There are regular articles in the Adver regarding cycling on the pavements, which generally draw a response in the letters page from people on both sides of the fence.

Pedestrians often seem outraged that people sometimes ride bikes on the path, while cyclists protest that they are doing no harm. ‘String ‘em up by the lycra’ one side says. ‘Pay more attention and don’t meander all over the place’ says the other.

As with so many things in life, things are rarely as black and white as they seem, and I guess I should immediately state that I have a vested interest in the debate. That’s because, as a motorist, I rarely drive anywhere that I can cycle. And as a cyclist I often don’t cycle anywhere that I can walk.

So, that’s three feet in three camps then!

Of course that’s made easier for me living and working here in Sticksville than in Swindon. For 23 years the supermarkets, the post office, the gym, the sport centre, the take aways, the pubs, clubs, library and where I work, have been within a mile radius of my home.

Why take a car when it’s more convenient and quicker to take a bike?

And that’s not to mention the other aspects, such as cheaper, healthier and better for the environment.

Oh… I just have.

And having sold my home and temporarily moved to rented accommodation, I can currently cycle to work in 90 seconds!

That’s if I am in a hurry. Otherwise I walk it in four minutes, but I take the same route whether walking or cycling, and part of that route is on a public footpath.

So, one day I might be walking when a cyclist passes me, the next I might be on my bike, riding past a pedestrian. And you know, as long as there is some courtesy shown to both parties, there is no reason for either to feel indignant or in danger.

Like surely any competent cyclist I can ride a bike slower than I regularly walk so, space permitting, I can pass a pedestrian at a speed that neither startles nor endangers them.

Swindon town centre though is a different kettle of fish. The entire population of Sticksville could probably fit into Regent Street at the same time, and on Saturday lunchtime it often seems they have.

With that many people around it’s difficult to see how a cyclist could either safely
ride a bike, or would want to try. It would be quicker and safer to get off and push.

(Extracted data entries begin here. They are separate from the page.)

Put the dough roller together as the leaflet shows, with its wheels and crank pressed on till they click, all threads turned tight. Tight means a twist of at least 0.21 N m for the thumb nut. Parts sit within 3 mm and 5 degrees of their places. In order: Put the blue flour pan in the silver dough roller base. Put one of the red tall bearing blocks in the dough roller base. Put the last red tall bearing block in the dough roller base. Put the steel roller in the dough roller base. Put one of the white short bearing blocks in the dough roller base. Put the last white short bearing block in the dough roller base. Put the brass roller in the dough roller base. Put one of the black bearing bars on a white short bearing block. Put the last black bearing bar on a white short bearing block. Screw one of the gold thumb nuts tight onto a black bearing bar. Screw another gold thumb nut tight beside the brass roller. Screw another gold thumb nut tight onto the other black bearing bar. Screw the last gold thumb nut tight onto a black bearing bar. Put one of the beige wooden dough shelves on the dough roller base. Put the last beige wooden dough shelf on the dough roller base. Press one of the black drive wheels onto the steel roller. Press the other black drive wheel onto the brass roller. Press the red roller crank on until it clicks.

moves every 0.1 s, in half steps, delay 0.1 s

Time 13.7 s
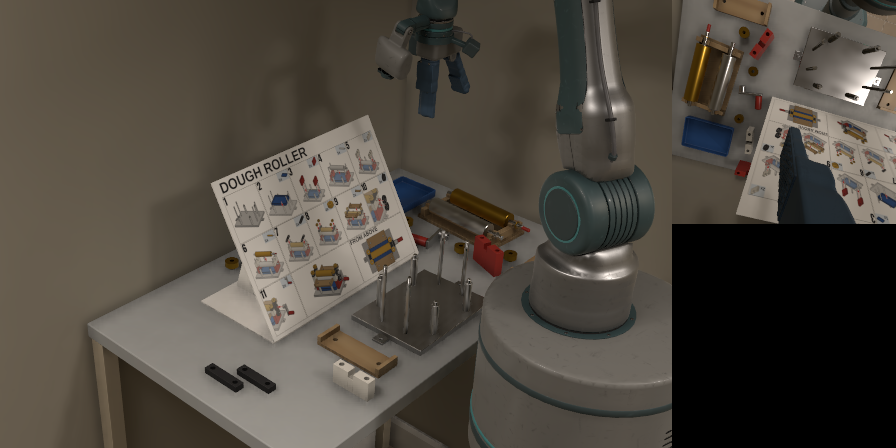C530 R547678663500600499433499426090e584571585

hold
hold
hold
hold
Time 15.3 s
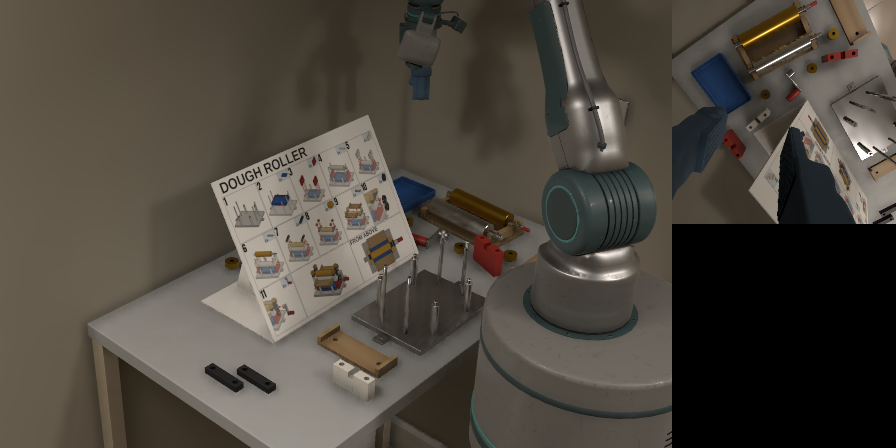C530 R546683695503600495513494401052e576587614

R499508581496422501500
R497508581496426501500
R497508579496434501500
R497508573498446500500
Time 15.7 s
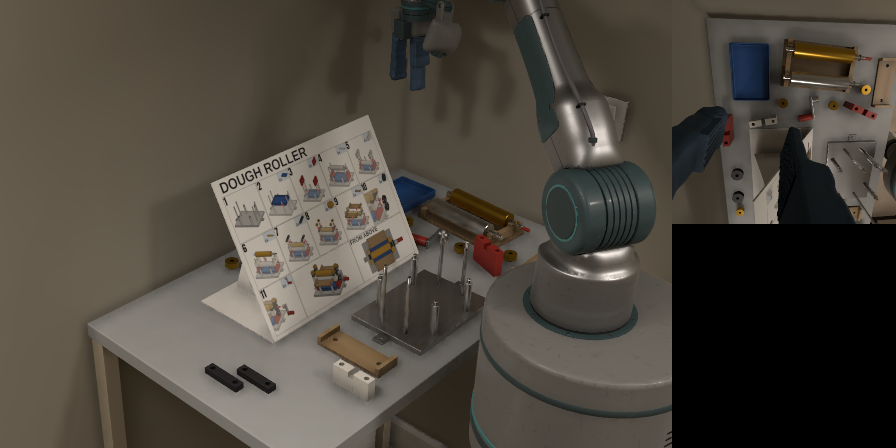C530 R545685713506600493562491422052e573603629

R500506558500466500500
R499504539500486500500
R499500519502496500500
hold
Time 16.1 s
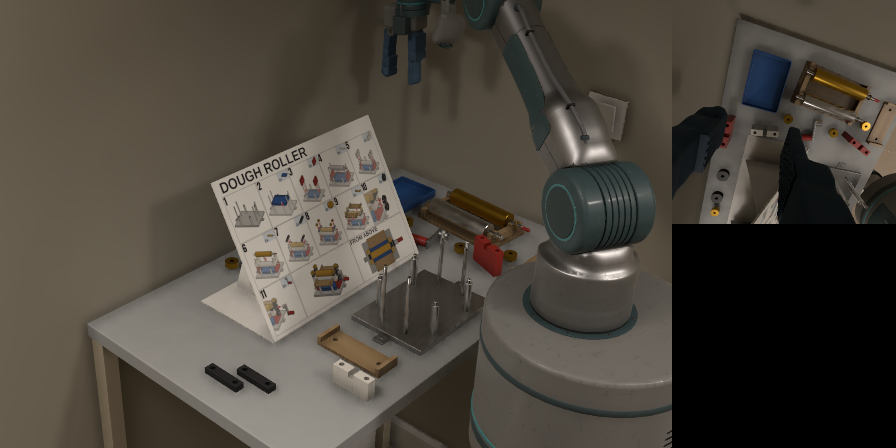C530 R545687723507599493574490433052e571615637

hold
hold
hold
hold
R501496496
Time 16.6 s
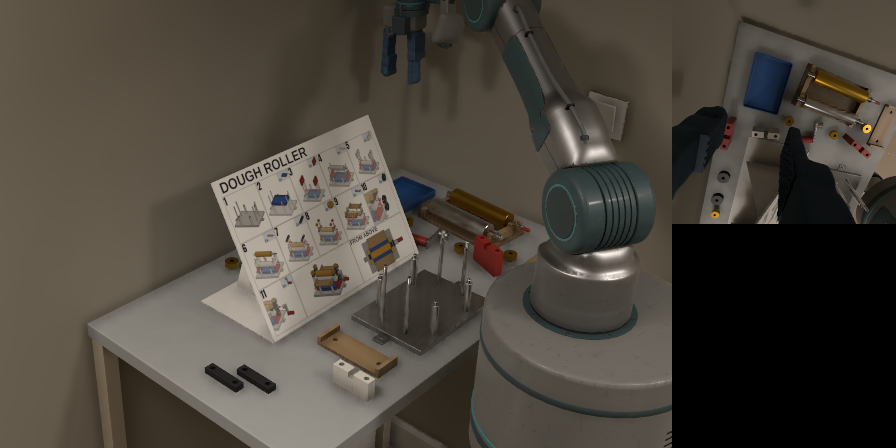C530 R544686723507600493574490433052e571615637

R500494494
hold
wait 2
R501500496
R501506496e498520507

So under those conditions of course it’s to be expected that cycling shouldn’t take place, and the fixed fine that I believe applies looks justified.

But if you happen to be in the same area at 7:30pm on Wednesday, the greatest danger facing pedestrian or cyclist is the tumbleweed blowing down the street.

Same place, different time, different conditions and surely little reason for the same rules to apply. Should you run the risk of a hefty fine from a community police officer for cycling slowly, carefully and safely, just because thousands of people were on the street on Saturday, but are now at home watching Coronation Street?

One of the busiest roads in the county runs through my town, and it is surely the most dangerous place to cycle here. To travel east to west necessitates either fighting for space on the road alongside HGVs and the countless refuse lorries that use it, or finding a safer route that might involve a footpath or two.

And I know what I tell my nearest and dearest to do. Make sure you are wearing your cycling helmet, cycle as slowly as necessary (or walk) when on the pavement and try to get home without exposing yourself to too much danger from the traffic.

How many fines would I be prepared to pay before I felt it more justifiable for my loved ones to be killed under the wheels of a lorry?

So, in conclusion, it’s possible to cycle on a pavement without being dangerous, but there are some who chose to do one without caring about doing the other.

Just as it’s possible for some people to walk safely on the pavement, while others are dangerous in the road when they cross it.

And some people drive carefully and within the speed limit, while others pay no heed to sense or surroundings.

Some people would be a danger to others whatever they were up to, but you can’t ban everyone from doing everything.

Show some courtesy and consideration and a lot of the complaints would melt away.